BNB Chain announced on May 13 an on-chain agent framework that gives autonomous AI agents verifiable identities and access to on-chain payments using the ERC-8004 standard, positioning the ecosystem to compete for a growing wave of AI-driven applications.
"Finance is moving in one direction. Continuous markets. Programmable money. Autonomous execution. AI agents are the new participants," Arjun Sethi, co-CEO at Kraken’s parent company Payward, said in a recent statement regarding a separate acquisition, highlighting the industry-wide shift toward agentic commerce.
The move makes BNB Chain the largest host of such agents, with 44,051 deployed on the network, according to on-chain data from research firm Allium. The figure surpasses the 36,512 agents on Ethereum, with Base and Solana also seeing deployments of the ERC-8004 standard, which was first proposed in August 2025. The trend is accelerating, with stablecoin issuer Circle separately launching its own "Agent Stack" on May 11 to allow AI agents to transact with USDC.
While ERC-8004 provides a trust layer through public, on-chain reputation, it also creates a permanently public record of an agent's interactions, potentially exposing a user's strategies or identity. To solve this, researchers at the Ethereum Foundation have proposed "Anonymous Credentials for Trustless Agents (ACTA)," a privacy layer that would use zero-knowledge proofs to let agents prove they meet certain criteria without revealing their entire on-chain history.

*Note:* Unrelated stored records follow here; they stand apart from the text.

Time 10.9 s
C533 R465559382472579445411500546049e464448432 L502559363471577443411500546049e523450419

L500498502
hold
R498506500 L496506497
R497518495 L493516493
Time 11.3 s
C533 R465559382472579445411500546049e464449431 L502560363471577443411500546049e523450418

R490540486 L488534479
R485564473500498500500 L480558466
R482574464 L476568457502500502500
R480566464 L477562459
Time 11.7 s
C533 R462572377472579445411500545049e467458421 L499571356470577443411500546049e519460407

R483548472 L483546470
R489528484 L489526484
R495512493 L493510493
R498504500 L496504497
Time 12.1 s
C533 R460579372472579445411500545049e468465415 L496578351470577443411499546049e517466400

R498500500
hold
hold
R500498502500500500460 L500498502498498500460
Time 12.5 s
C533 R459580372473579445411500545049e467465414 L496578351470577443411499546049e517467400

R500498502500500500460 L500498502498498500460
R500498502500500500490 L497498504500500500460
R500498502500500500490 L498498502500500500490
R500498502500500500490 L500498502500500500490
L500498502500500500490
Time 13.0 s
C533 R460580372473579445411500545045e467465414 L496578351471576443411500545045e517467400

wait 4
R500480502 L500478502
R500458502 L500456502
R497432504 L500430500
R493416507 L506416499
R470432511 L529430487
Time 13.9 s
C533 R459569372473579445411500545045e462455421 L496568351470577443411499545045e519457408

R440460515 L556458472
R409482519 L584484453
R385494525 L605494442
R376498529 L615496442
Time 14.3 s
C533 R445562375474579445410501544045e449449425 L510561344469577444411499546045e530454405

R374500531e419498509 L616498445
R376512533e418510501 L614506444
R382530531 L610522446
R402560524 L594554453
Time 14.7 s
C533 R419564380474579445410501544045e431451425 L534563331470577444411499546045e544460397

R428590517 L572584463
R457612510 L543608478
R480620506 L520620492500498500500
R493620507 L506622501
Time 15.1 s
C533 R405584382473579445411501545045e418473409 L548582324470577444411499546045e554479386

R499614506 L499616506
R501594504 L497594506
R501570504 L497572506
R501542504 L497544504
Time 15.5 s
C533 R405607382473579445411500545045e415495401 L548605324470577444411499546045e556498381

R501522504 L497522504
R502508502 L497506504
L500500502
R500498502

The strategic pivot towards AI infrastructure is a key part of BNB Chain's plan to increase network utility and compete with rivals like Ethereum and Solana. The initiative aims to attract AI developers by offering a dedicated software development kit and targeting significantly higher transaction throughput, with long-term goals of 20,000 transactions per second.
This development builds on strong underlying network activity for BNB Chain, which ranked first among layer-1 blockchains with approximately 4.5 million daily active users in the first quarter of 2026. The ecosystem's growth is further supported by a deflationary token model, with Binance completing its 35th quarterly burn in April, removing 2.14 million BNB tokens worth around $1.3 billion from circulation.
The proposed ACTA framework addresses a critical challenge for on-chain agents: the trade-off between trust and privacy. By allowing an agent to prove it satisfies a policy—such as holding a specific credential or being authorized by a human—without publicly linking its identity across all actions, ACTA could prevent the deanonymization of users and the exposure of sensitive strategies in areas like DeFi and governance. While still a research proposal, ACTA signals the next frontier in developing a mature on-chain agent economy.
This article is for informational purposes only and does not constitute investment advice.